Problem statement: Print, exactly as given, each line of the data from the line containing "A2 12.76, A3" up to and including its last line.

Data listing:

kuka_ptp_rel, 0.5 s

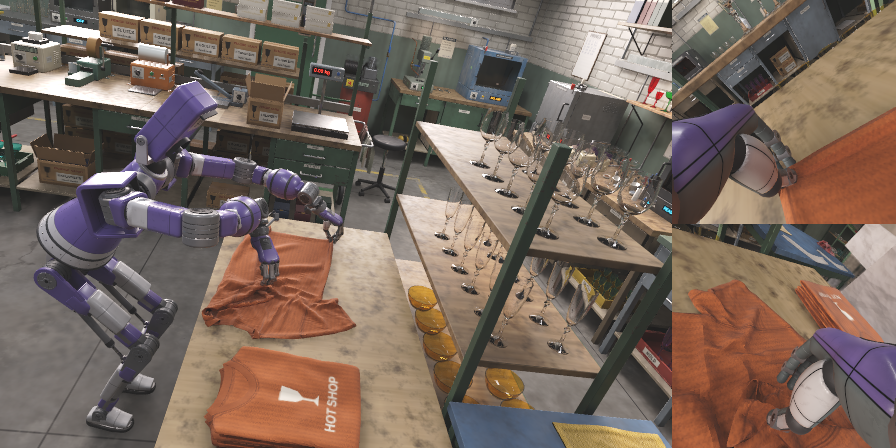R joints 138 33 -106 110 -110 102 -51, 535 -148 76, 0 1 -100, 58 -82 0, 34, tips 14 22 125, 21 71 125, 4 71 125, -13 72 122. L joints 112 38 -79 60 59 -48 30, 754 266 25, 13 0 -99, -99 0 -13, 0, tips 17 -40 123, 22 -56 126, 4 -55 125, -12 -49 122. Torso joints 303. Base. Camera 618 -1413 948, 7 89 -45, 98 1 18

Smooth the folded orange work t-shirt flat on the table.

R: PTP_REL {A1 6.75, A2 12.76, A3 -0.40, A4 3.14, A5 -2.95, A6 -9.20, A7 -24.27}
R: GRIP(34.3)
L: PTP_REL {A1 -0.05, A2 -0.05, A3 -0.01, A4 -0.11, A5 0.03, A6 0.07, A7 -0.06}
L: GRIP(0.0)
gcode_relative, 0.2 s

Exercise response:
R: PTP_REL {A1 6.75, A2 12.76, A3 -0.40, A4 3.14, A5 -2.95, A6 -9.20, A7 -24.27}
R: GRIP(34.3)
L: PTP_REL {A1 -0.05, A2 -0.05, A3 -0.01, A4 -0.11, A5 0.03, A6 0.07, A7 -0.06}
L: GRIP(0.0)
gcode_relative, 0.2 s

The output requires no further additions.